The correct numbers for the Full Sample are in the IRS file 15in14ar.xls, in BT10 and BY10, which are $352.701 billion and $188.606 billion (the PUF 2015 documentation appears to have several other missing-digit errors for other itemized deductions, so caveat emptor):

This tells us the proper mapping and approximately what we should expect if we summarize the 2015 PUF and we don't exclude the 4 aggregate records.

Now that we know the proper mapping, we can worry about how to target the PUF in 2021. Here are the IRS published totals for 2021, from 21in14ar.xls:

So we should target 2021 values for filers for e18400 of $258.640 billion and for e18500, $99.984 billion.

I have updated my IRS targets repo to include the distributional detail.
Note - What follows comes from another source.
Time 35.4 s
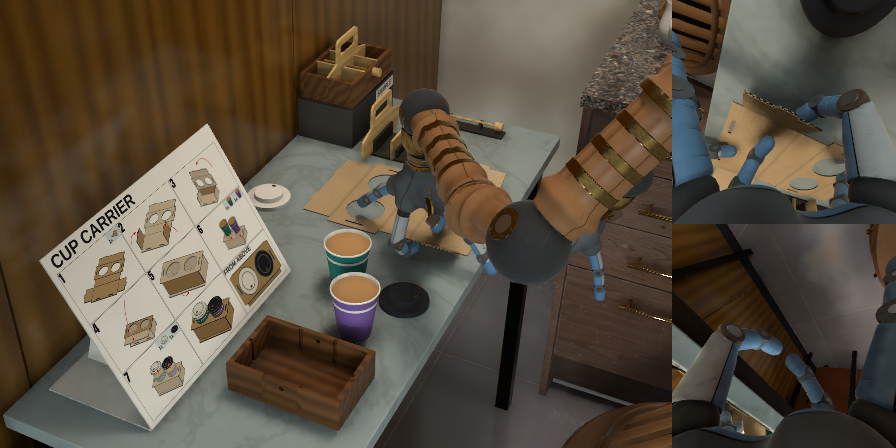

The data folder includes an updated potential_targets.csv file with separate variables id_pitgst (itemized deductions PIT and general sales tax), idretax (real estate tax), and their number-of-returns counterparts nret....

donboyd5 commented 4 months ago

@nikhilwoodruff

For completeness, here's the linkage between puf variables and the variable names I've given to IRS targets in the "potential_targets.csv" file:

e18400 -- maps to id_pitgst (itemized deductions for personal income tax and general sales tax)
e18500 -- maps to id_retax (itemized deductions for real estate tax)
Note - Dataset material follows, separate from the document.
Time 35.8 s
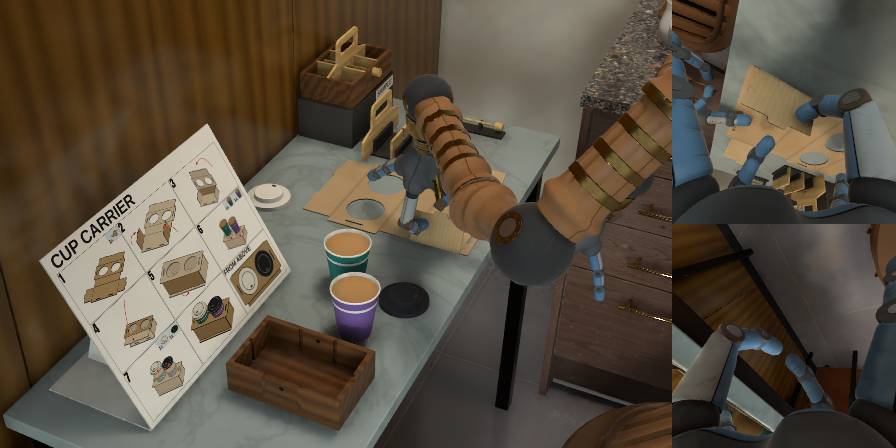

And also, the number of returns with each item (pseudocode):

(e18400 ~= 0) * s006 -- maps to nret_id_pitgst
(e18500 ~= 0) * s006 -- maps to nret_id_retax

MaxGhenis commented 4 months ago

Have you reported these inaccuracies to SOI?

donboyd5 commented 4 months ago

No, I should. I'll get around to it, but if you talk to them first, please feel free to let them know.
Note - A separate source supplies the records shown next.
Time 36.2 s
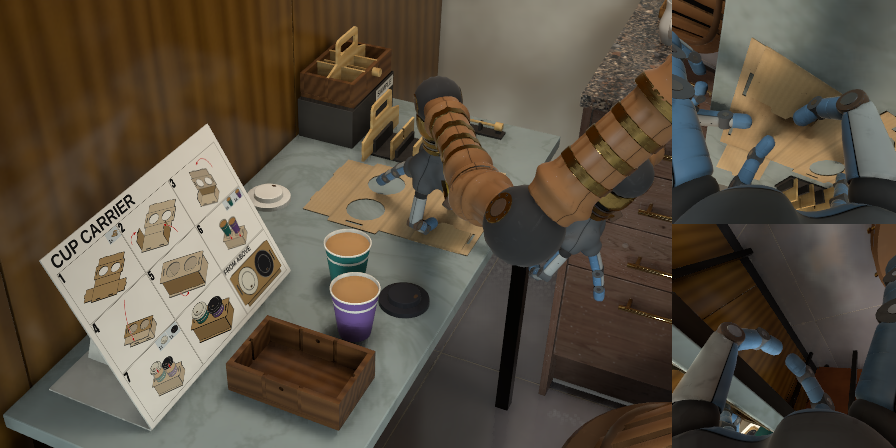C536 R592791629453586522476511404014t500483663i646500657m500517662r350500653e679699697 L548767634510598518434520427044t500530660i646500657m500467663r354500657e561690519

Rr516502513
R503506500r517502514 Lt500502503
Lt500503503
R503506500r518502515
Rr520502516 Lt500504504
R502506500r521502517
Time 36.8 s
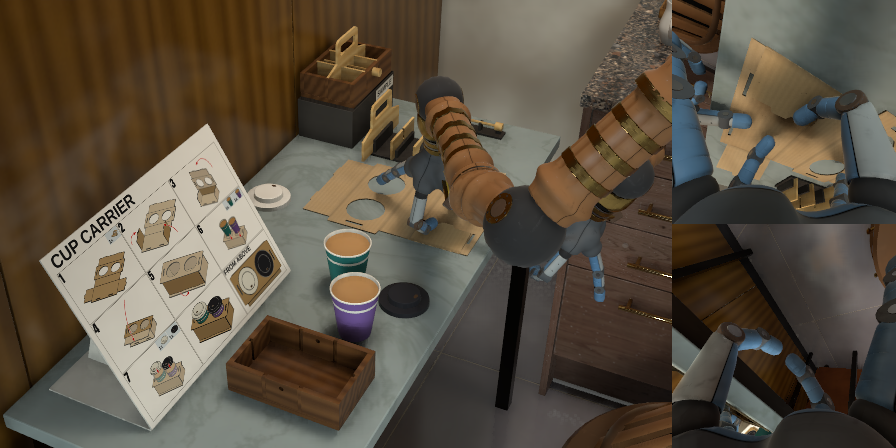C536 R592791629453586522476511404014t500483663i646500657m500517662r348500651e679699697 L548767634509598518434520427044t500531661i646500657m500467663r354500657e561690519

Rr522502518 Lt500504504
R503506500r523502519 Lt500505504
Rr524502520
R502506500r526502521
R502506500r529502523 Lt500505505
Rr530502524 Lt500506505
nikhilwoodruff commented 4 months ago

In #130 - E18400 in our TMD file sums to 234bn (/258bn, 10% too low) and E18500 sums to 97bn (/99bn, on target).

martinholmer commented 4 months ago

@nikhilwoodruff said is issue #118:

In https://github.com/PSLmodels/tax-microdata-benchmarking/pull/130 - E18400 in our TMD file sums to 234bn (/258bn, 10% too low) and E18500 sums to 97bn (/99bn, on target).

Apparently, the combined SALT sum of $331B (=234+97) is when using a reweighting penalty of 0.2 (the default in PR #130).

When there is no penalty (on the master branch), we get these results after the reweighting:

>C weighted puf SALT ($B)= 422.957 [?]
>C weighted puf SALT (#M)= 16.658 [14.3...27.1]

So, 423 is quite a bit more than 331.

donboyd5 commented 4 months ago

@martinholmer, can you elaborate?

The way I read your comment is that the 0.2 penalty improved the variables we input into Tax-Calculator, which is (I think) a good thing. If I understood what @nikhilwoodruff said, our tax expenditure estimate is still far off with these improved input values, which means we need to look for other reasons for being off - including the distribution of the uncapped SALT deduction, the numbers of itemizers, which is affected by many things, and the amounts of other itemized deductions.

Is that how you interpret it?

martinholmer commented 4 months ago

@donboyd5 asked in issue #118:

Is that how you interpret it?

I'm not sure; this is a complicated topic.

While the penalty weight of 0.2 may help the SALT variables, it pretty much ruins many other tax expenditures.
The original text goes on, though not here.